Okay; let’s pause to catch our collective breath. We tend to panic unduly about the future. Think of all the doomsday scenarios throughout history that never happened. During the Cold War, many were sure that humans would kill themselves in a thermonuclear war. They put less money into long-term savings. Some people decided not to have children, because what was the point? In hindsight, there are a lot of reasons why neither the US nor the USSR started World War III, but none of them were obvious at the time. Partly, it turned out our world’s leaders weren’t as fanatical as we thought they were. Over the years, there were plenty of technical glitches in both the US’s and the USSR’s missile detection systems—instances where the equipment clearly showed that the country was under nuclear attack—and in neither instance did the country retaliate. The Cuban Missile Crisis is probably the closest we came politically to a nuclear war, although the 1983 false alarm is a good close second. Yet it didn’t happen.
Our collective fears after the 9/11 terrorist attacks were similar.
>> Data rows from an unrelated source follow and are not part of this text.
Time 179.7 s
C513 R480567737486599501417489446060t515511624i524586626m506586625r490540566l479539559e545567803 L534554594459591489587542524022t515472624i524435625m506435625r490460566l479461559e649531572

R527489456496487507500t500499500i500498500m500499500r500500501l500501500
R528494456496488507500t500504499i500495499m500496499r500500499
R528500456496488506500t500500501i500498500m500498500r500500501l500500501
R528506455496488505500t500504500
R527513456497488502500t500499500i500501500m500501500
That singular event, with its 3,000-person death toll and $10 billion cost in property and infrastructure damage, was way out of proportion to every other terrorist attack we have experienced in the history of our planet (although much less damaging than the annual death toll from automobiles, heart disease, or malaria). But instead of regarding it as a singular event unlikely to be repeated anytime soon, people decided it was the new normal. The truth is that the typical terrorist attack looks more like the Boston Marathon bombings: 3 people dead, 264 people injured, and not a lot of ancillary damage. Bathtubs, home appliances, and deer combined kill many more Americans per year on average than do terrorists. But while we seem to be coming out of our collective PTSD reaction to 9/11, we’re still much more fearful of terrorist threats than makes sense, given the actual risk. In general, people are very bad at assessing risk.
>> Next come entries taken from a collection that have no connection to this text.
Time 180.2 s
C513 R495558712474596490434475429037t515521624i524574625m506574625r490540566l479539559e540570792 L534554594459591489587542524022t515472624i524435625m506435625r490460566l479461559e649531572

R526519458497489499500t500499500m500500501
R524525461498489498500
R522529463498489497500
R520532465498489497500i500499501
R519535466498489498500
For years, I have been writing about what I call “movie-plot threats”: security threats so outlandish that, while they make great movie plots, are so unlikely that we shouldn’t waste time worrying about them. I coined the term in 2005 to poke fun at all the scary, overly specific terrorism stories the media was peddling: terrorists with scuba gear, terrorists dispersing anthrax from crop dusters, terrorists contaminating the milk supply. My point was twofold. One: we are a species of storytellers, and detailed stories evoke a fear in us that general discussions of terrorism don’t. And two: it makes no sense to defend against specific plots; instead, we should focus more on general security measures that work against any plot. With respect to terrorism, that’s intelligence, investigation, and emergency response. Smart security measures will be different for other threats.
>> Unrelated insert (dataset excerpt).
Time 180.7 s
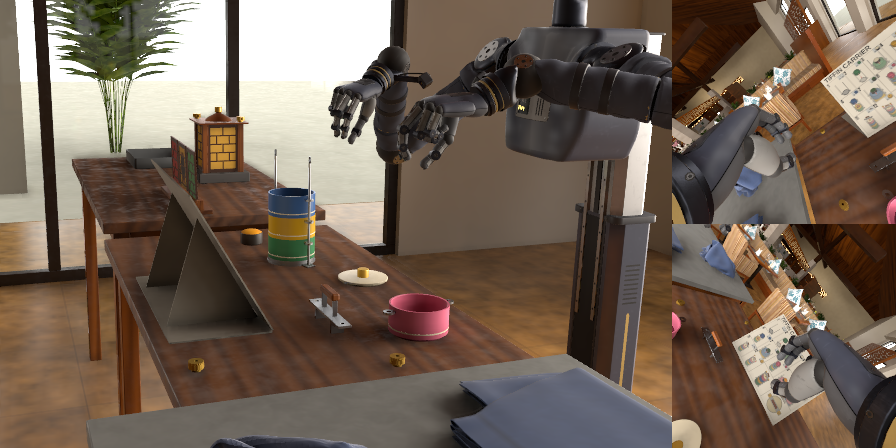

It’s easy to discount the more extreme scenarios in this chapter as movie-plot threats. Individually, some of them probably are. But collectively, these are classes of threat that have precursors in the past and will become more common in the future. Some of them are happening now, to a varying degree of frequency. And while I certainly have the details wrong, the broad outlines are correct. As with fighting terrorism, our goal isn’t to play whack-a-mole and stop a few particularly salient threats, but to design systems from the start that are less likely to be successfully attacked.